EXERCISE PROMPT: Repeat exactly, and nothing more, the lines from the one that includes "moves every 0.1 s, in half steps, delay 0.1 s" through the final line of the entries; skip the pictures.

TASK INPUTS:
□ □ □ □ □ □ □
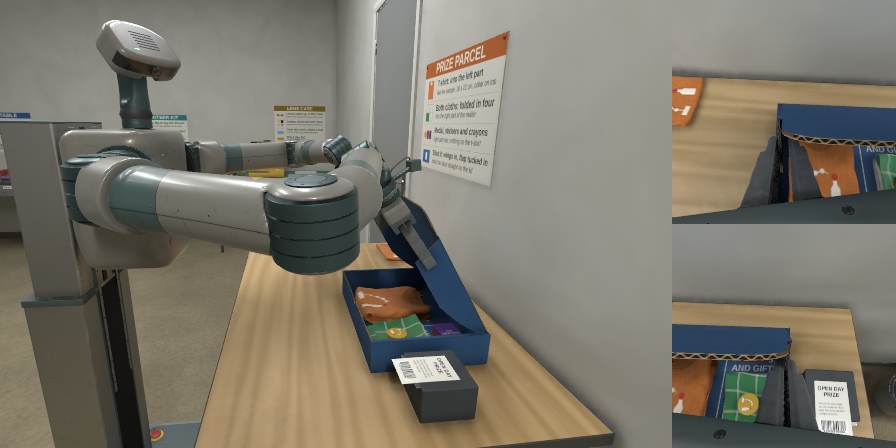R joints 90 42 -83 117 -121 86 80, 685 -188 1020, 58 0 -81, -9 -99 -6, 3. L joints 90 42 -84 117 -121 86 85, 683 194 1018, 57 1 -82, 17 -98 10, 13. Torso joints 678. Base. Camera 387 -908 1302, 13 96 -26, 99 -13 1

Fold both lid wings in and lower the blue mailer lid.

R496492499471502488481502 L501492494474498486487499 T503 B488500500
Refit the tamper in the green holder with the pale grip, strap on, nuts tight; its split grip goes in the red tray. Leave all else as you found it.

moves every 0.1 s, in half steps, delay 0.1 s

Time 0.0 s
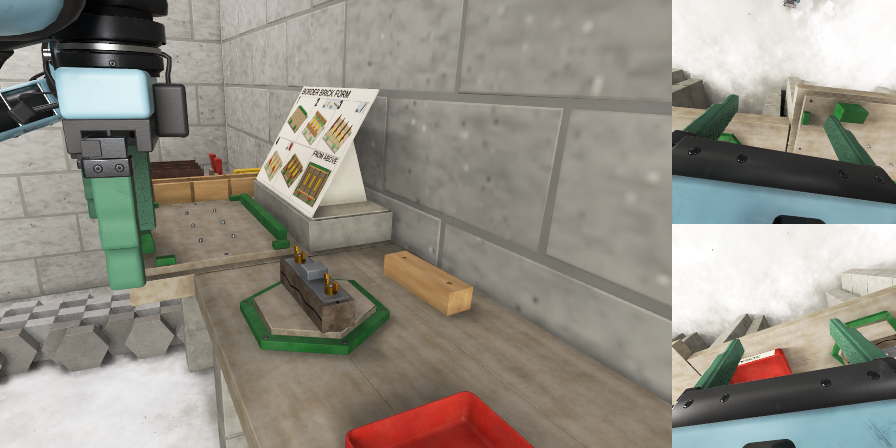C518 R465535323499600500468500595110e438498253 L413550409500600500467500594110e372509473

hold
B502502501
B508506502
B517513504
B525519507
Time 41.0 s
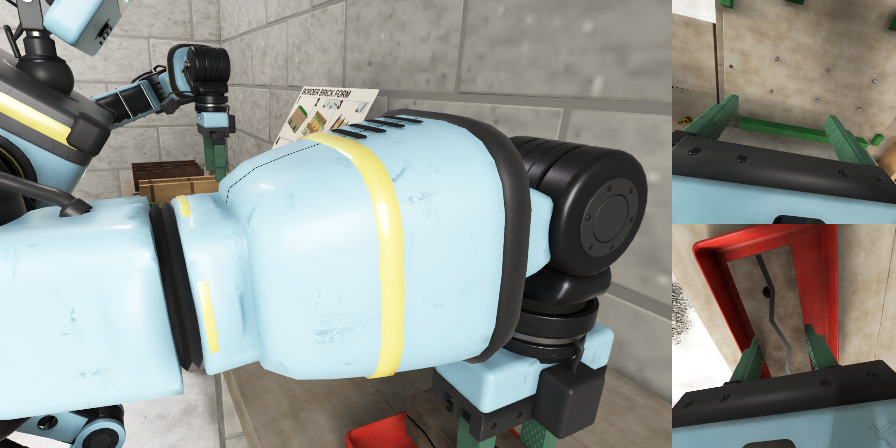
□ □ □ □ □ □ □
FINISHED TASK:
moves every 0.1 s, in half steps, delay 0.1 s

Time 0.0 s
C518 R465535323499600500468500595110e438498253 L413550409500600500467500594110e372509473

hold
B502502501
B508506502
B517513504
B525519507
Time 41.0 s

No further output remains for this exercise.